猫又のバラバラ書評「おかめ八目」

 コロナヴィールスで引きこもり中。時々読書。でこんなの読んでみた。

「マリオ・バルガス=リョサ プリンストン大学で文学/政治を語る」

 本書はリョサが2015年にニュージャージー州にあるプリンストン大学で行ったセミナーの講義録である。プリンストン大学の図書館にはリョサの原稿や書簡など多数の資料が集められているのだそうだ。知らなかった。そこでこのセミナー中大学院生は原資料を基にリョサの作家以前の学生時代の文章などから思いもかけないリョサの原点などを探り出してきたのだそうだ。

 それはさておき、リョサと政治と文学は単に書斎での次元ではない。リョサはペルーの大統領選に出馬していて、最終的にはフジモリに敗れている。それについての冷静な評価もしている。それはいわば現在の世界を覆っている大衆迎合主義に対して敗れざるをえない民主主義というものの有り様を語っている。

 本書の構成はリョサの作品、「ラ・カテドラルでの対話」「マイタの物語」「誰がパロミノ・モレーロを殺したか」「水を得た魚」「チボの饗宴」をひとつひとつ取り上げて、そこに描かれた世界が現実のラテンアメリカの政治の現実をどのように反映しているのかが詳細に語られている。ラテンアメリカ文学には独裁者文学というジャンルがあるのだが、これらはいずれもその範疇に入る。

 もっとも詳細に語られているのはドミニカの独裁者トルヒーリョの権力の掌握とその維持のための醜悪な人物の姿なのだが、独裁者の存在が今や誰でも気がついているが、愚かで、非道で、暴力的である人物を周囲は自らの身の安全と引き換えに祭り上げて手に負えなくなっても国民はそれに批判の目を向けることがなくなっていったという実態であろう。今私たちのこの日本においても、何やら同じ匂いが感じられて不気味である。

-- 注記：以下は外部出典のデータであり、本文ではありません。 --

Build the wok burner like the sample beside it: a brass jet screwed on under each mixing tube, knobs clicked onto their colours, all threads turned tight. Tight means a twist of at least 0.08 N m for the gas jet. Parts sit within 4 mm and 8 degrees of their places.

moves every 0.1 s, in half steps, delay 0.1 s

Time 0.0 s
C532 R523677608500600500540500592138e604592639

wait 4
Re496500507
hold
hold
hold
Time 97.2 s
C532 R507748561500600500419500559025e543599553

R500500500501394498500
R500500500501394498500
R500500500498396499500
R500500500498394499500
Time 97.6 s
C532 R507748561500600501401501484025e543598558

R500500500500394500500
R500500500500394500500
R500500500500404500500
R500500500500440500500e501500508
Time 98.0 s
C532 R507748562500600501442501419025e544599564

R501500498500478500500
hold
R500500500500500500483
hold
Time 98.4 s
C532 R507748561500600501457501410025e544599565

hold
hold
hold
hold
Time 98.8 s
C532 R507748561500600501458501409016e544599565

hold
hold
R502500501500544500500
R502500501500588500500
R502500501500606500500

 リョサは文学と歴史との関連性について、「しばしば小説は感動を高めるために、実際に起きた事実から離れたり、それを省いたり、買う題したりするが、そうした忠実さの欠如は、歴史的事実を歪曲するのではなく、その重要性や意義を強調して、読者を主人公たちに感情移入させ、物語の中へ引き込んでいく・・・歴史家がいなければ小説家は、空想を膨らませてくれるものとして歴史を利用することができなかっただろう。しかし小説家が歴史に加えた操作がなければ、人物や歴史的出来事は、それらの国の日常において有している鮮やかなイメージや存在感を持たないだろう」と書いている。

 リョサはラテンアメリカのブームの一人であるがマルケスとはまるで違う文学世界を築いている。マルケスのよく言われる魔術的リアリズムという呼び名もマルケス自身はリアリズムなのだと主張していた。「百年の孤独」も祖母から聞かされた話から創造されたリアルな物語なのだが、リョサの作品は直裁にリアルに描かれている点で、歴史に組み込まれているように読めるといえるだろう。

 リョサはキューバ革命時、マルケス同様革命を支持したが、カストロの独裁と文学者への迫害が民主的でないとして、反キューバに転じている。そのために、マルケスとの不仲が話題になっていた。そのこともあり、私自身はリョサにあまり親しみを持たなかった。そして、近年の驚きは50年も連れ添い3人の子供もいた伴侶を離婚し、元フリオ・イグレシアスの妻であった女性と再婚したというニュースであった。(なおこの女性3度の離婚歴があるということは初めて知った)。訳者ラテン的バイタリティの創作意欲の表れと評しているがそうだろうか?リョサの「楽園への道」で画家ゴーギャンの祖母、フローラ・トリステンの自由を求めた反逆の生涯を描いた彼が、ラテン的男権主義(マチスモ)を表すかのように伴侶を離婚して若い妻と結婚するということに、いささか憮然としている。

 もう一点、リョサは民主主義を最良のものとするという点い意義はないが、なぜか新自由主義を支持しているということが理解できない。ペルーとともにチリの独裁が新自由主義の実戦場であったことは今や誰でも知っているにもかかわらず、この認識は改めることはないのだろうか?疑問に感じた。